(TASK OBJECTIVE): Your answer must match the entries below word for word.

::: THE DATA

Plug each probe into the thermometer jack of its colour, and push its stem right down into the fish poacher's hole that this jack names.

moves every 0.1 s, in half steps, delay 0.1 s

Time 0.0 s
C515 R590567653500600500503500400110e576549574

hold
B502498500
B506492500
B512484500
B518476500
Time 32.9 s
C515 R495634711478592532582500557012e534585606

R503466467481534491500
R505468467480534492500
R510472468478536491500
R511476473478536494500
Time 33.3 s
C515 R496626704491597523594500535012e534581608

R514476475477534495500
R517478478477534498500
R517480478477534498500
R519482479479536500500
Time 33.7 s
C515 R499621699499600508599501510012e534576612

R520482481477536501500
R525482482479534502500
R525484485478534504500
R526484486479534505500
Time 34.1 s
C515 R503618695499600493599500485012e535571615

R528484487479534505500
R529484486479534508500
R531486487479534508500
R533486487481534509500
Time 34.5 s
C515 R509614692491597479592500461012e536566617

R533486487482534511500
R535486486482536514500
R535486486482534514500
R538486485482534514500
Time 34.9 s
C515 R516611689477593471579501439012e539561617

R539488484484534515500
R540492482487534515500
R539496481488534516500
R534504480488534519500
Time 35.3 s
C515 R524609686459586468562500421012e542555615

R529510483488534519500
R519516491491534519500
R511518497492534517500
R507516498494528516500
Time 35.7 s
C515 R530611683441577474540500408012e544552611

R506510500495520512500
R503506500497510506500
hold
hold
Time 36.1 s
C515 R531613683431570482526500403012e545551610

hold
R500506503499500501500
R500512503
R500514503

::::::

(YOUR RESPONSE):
Plug each probe into the thermometer jack of its colour, and push its stem right down into the fish poacher's hole that this jack names.

moves every 0.1 s, in half steps, delay 0.1 s

Time 0.0 s
C515 R590567653500600500503500400110e576549574

hold
B502498500
B506492500
B512484500
B518476500
Time 32.9 s
C515 R495634711478592532582500557012e534585606

R503466467481534491500
R505468467480534492500
R510472468478536491500
R511476473478536494500
Time 33.3 s
C515 R496626704491597523594500535012e534581608

R514476475477534495500
R517478478477534498500
R517480478477534498500
R519482479479536500500
Time 33.7 s
C515 R499621699499600508599501510012e534576612

R520482481477536501500
R525482482479534502500
R525484485478534504500
R526484486479534505500
Time 34.1 s
C515 R503618695499600493599500485012e535571615

R528484487479534505500
R529484486479534508500
R531486487479534508500
R533486487481534509500
Time 34.5 s
C515 R509614692491597479592500461012e536566617

R533486487482534511500
R535486486482536514500
R535486486482534514500
R538486485482534514500
Time 34.9 s
C515 R516611689477593471579501439012e539561617

R539488484484534515500
R540492482487534515500
R539496481488534516500
R534504480488534519500
Time 35.3 s
C515 R524609686459586468562500421012e542555615

R529510483488534519500
R519516491491534519500
R511518497492534517500
R507516498494528516500
Time 35.7 s
C515 R530611683441577474540500408012e544552611

R506510500495520512500
R503506500497510506500
hold
hold
Time 36.1 s
C515 R531613683431570482526500403012e545551610

hold
R500506503499500501500
R500512503
R500514503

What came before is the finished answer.